ICCB 2023 – Keynote Address by Dr. Melita Samoilys



Communication Manager

Fish, fishers and fisheries! Read this summary of the keynote address of our director, Dr. Melita Samoilys, during the 31st International Conference for Conservation Biology (ICCB). The event was held in Kigali, Rwanda, from July 23 to July 27, 2023.

In her keynote address at the just-concluded 2023 International Congress for the Conservation of Biology, CORDIO Director, Dr. Melita Samoilys, spoke about the triple nexus of her research and conservation work in the Indian Ocean: coral reefs, small-scale fisheries, and conservation and policy. With coral reefs a “canary in the coalmine” for climate change, she addressed the need for their rigorous monitoring, presenting a more incisive approach to deriving metrics and indicators for coral reef fishes. Dr. Samoilys further discussed her investigations of local fisheries in Kenya, motivated by the paucity of research on the impact of local fisheries on coral reef fish populations.
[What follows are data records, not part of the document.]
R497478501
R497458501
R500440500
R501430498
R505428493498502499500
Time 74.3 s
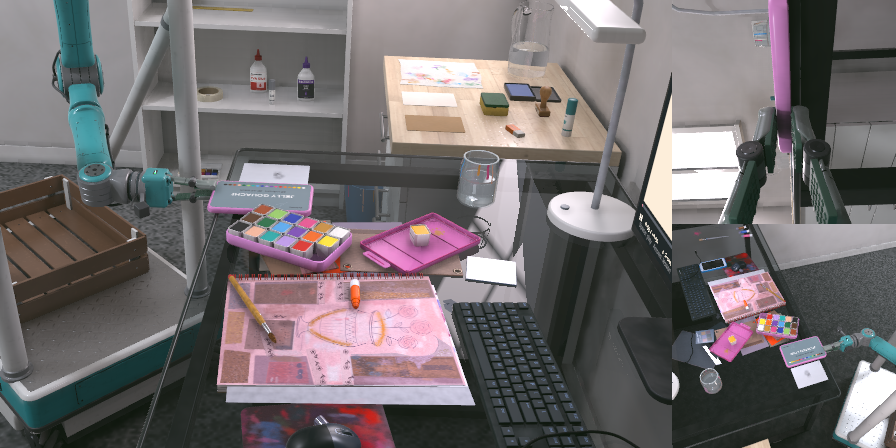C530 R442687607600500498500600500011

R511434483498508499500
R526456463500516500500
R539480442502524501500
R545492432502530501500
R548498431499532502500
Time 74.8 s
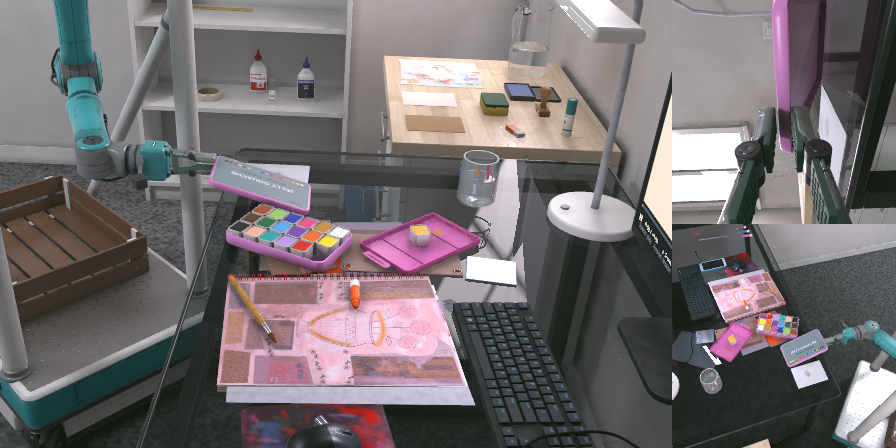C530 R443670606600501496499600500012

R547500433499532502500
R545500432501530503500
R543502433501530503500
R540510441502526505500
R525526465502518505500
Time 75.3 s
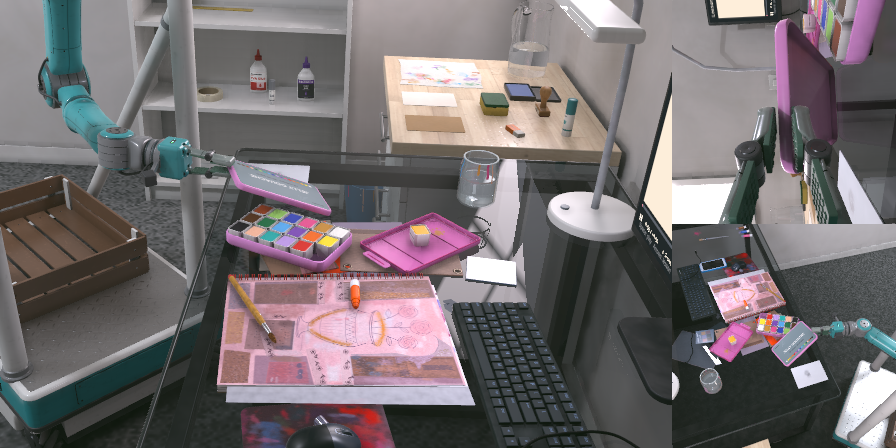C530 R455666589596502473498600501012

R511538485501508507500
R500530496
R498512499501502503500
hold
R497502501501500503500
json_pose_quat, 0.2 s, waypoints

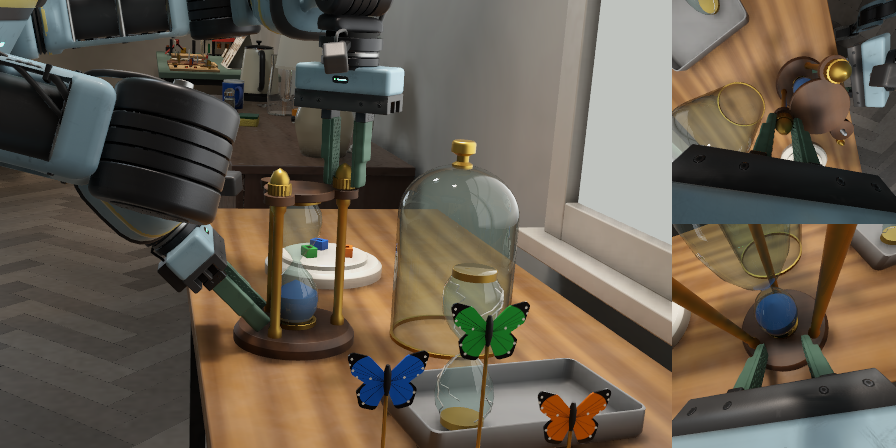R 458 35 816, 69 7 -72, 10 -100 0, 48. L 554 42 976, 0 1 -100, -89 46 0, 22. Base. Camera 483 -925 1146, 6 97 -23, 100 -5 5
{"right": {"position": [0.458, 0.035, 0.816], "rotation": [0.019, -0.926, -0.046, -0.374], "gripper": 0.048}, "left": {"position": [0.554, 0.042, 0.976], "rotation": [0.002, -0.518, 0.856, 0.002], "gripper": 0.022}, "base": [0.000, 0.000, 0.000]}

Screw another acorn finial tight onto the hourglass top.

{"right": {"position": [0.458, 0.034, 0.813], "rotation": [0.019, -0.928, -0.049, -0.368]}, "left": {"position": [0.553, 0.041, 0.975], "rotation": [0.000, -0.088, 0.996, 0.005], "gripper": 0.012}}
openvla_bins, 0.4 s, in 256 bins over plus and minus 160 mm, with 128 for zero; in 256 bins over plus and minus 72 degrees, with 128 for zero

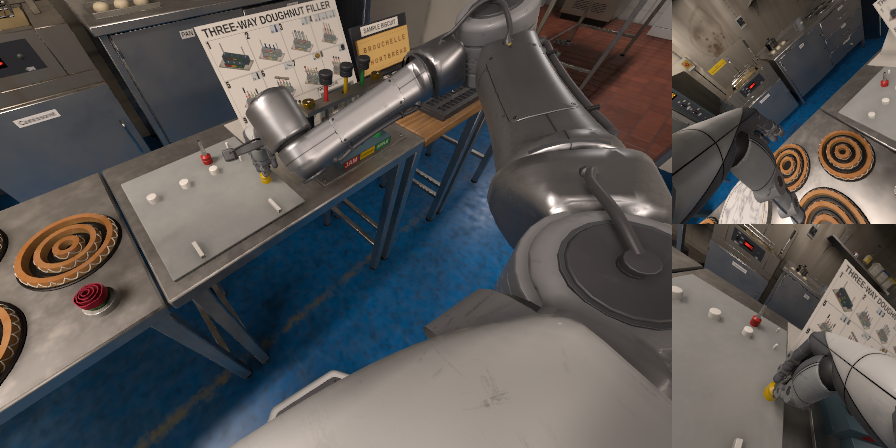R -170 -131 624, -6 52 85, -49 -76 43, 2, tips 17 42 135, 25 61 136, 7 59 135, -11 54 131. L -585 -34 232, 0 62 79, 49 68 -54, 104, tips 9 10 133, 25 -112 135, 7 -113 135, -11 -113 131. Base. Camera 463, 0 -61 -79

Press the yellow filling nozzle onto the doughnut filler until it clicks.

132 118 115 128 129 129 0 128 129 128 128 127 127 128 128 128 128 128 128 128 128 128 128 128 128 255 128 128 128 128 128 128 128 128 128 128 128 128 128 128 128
CORDIO’s exploration of small-scale fisheries has examined the impact of artisanal fishing gears on fish density, confirming pressure on select species, and proposing policy and conservation measures for redress. 

Dr. Samoilys giving her address. (Photo by Jon Paul Rodríguez, IUCN)
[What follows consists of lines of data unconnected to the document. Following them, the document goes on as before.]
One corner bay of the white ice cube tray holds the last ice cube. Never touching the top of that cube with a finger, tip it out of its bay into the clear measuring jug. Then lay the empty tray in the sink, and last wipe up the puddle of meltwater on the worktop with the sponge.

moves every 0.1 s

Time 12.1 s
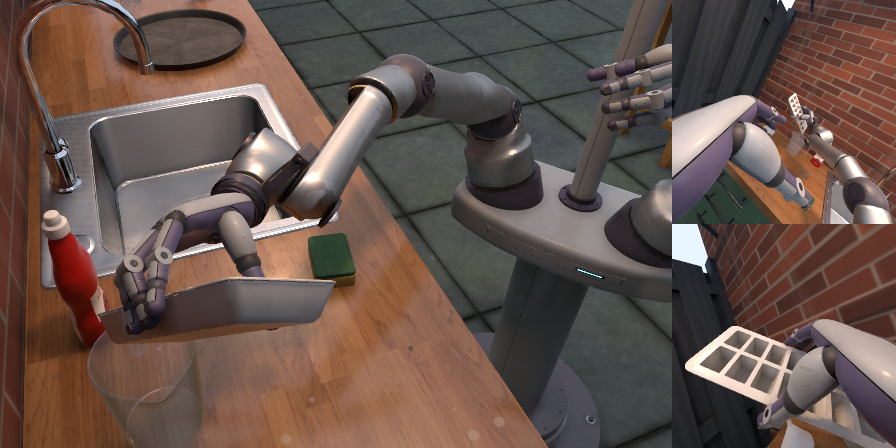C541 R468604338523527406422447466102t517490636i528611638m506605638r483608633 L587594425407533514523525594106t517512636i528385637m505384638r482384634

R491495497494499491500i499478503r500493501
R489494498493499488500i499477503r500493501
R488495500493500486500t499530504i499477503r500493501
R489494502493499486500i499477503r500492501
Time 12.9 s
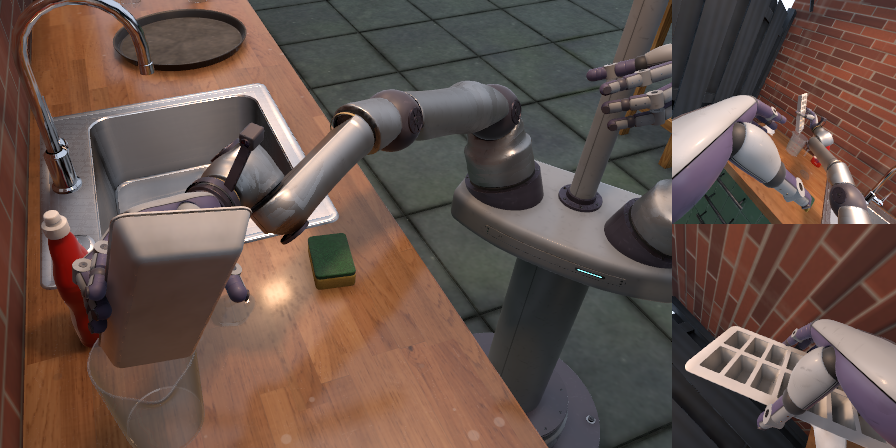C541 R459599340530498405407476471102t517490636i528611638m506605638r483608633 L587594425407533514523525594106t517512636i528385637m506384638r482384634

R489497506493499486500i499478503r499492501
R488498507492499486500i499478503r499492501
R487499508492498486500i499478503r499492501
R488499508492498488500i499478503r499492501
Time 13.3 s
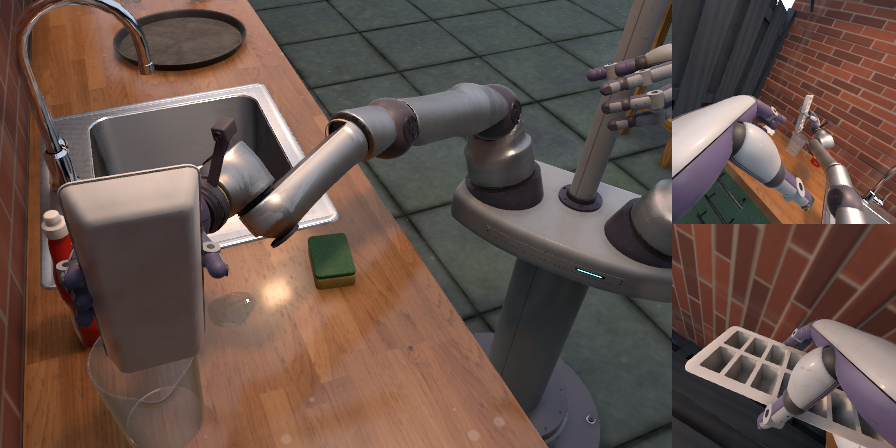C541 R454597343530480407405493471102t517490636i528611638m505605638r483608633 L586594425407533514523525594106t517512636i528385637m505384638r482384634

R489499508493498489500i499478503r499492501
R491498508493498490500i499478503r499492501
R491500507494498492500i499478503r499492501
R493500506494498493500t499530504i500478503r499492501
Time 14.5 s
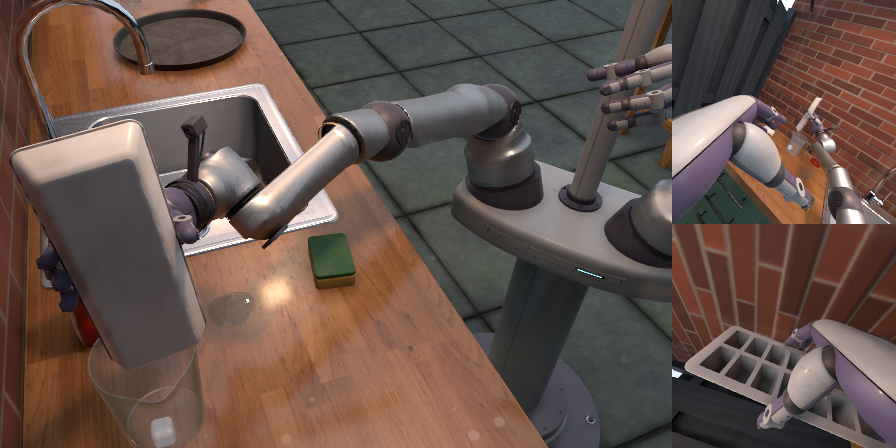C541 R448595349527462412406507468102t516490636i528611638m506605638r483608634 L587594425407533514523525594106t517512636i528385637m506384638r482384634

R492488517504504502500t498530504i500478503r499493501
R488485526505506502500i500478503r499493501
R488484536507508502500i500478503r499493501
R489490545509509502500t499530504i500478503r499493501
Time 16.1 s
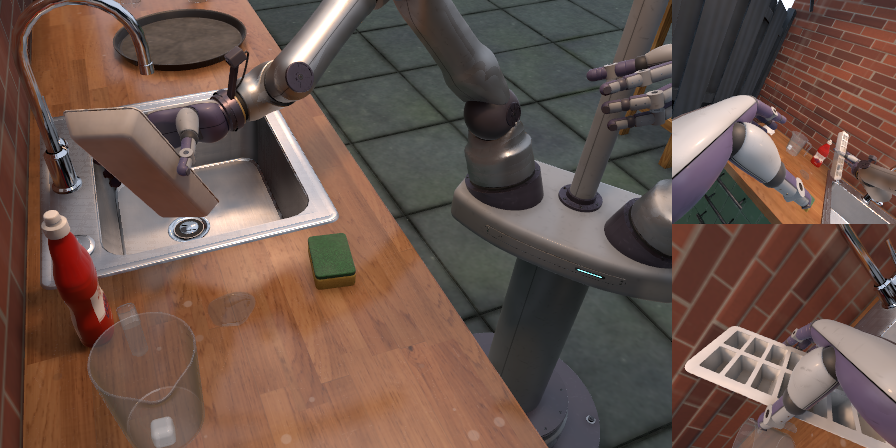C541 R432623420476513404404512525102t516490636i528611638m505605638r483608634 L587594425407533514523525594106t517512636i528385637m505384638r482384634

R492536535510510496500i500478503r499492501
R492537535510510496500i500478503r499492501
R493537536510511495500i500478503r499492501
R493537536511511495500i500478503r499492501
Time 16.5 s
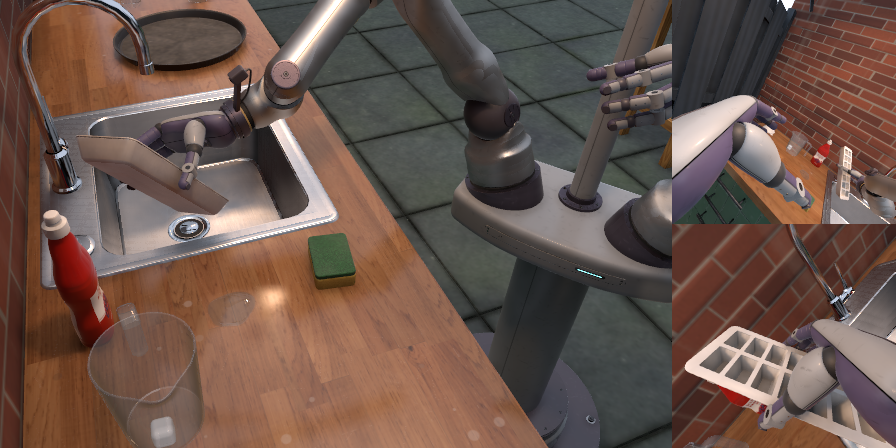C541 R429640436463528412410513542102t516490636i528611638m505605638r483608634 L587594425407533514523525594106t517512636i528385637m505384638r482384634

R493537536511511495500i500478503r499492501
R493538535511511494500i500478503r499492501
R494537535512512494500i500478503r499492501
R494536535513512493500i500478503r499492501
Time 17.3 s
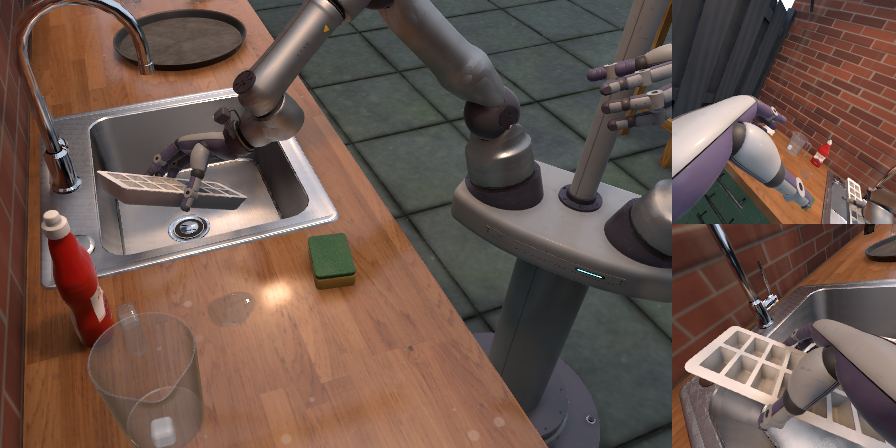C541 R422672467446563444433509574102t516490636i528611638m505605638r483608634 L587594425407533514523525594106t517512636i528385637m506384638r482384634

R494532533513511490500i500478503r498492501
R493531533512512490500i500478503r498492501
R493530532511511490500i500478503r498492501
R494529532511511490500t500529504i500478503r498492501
Driving home to the call to robust conservation action and policy, Dr. Samoilys mentioned CORDIO’s success with Locally Managed Marine Areas (LMMAs), fishing community sensitization and adoption of species-protective fishing practices, and multistakeholder engagement on issues as varied as the protection of Kenya’s sharks and rays. CORDIO is currently steering the development of a shark conservation strategy for Kenya.
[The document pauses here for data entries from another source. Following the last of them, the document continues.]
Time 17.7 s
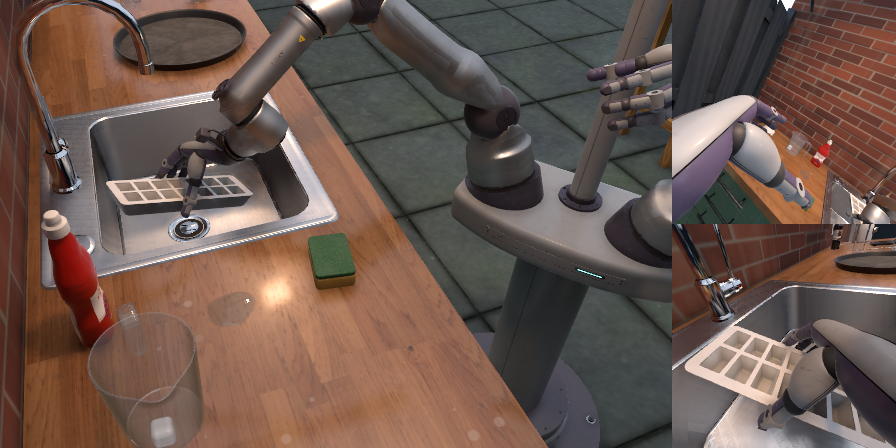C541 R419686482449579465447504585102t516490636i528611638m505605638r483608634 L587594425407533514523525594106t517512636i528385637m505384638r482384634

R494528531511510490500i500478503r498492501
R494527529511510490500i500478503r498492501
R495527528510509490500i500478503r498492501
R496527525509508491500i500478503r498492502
Dr. Samoilys and CORDIO staff during a survey expedition
Discussing fish density indicators at the progress National Coral Reef Assessment workshop.
Dr. Samoilys during a recent fish survey
Fishermen deploying a modified basket trap
Collecting fish data during an ecological survey

“Funding for monitoring is vital. Without monitoring data, we will never know what impact our conservation is having” – Dr. Melita Samoilys, Director, CORDIO East Africa

In closing, Dr. Samoilys affirmed that all was not “doom and gloom’’, particularly with western Indian Ocean coral reefs which appear resilient in several locations. Despite challenges in financing, enforcement and compliance, and in overall capacity, there are promising successes. She also emphasised the importance of ongoing monitoring and the value of historic datasets and the need for more collaboration between academic researchers and conservation practitioners.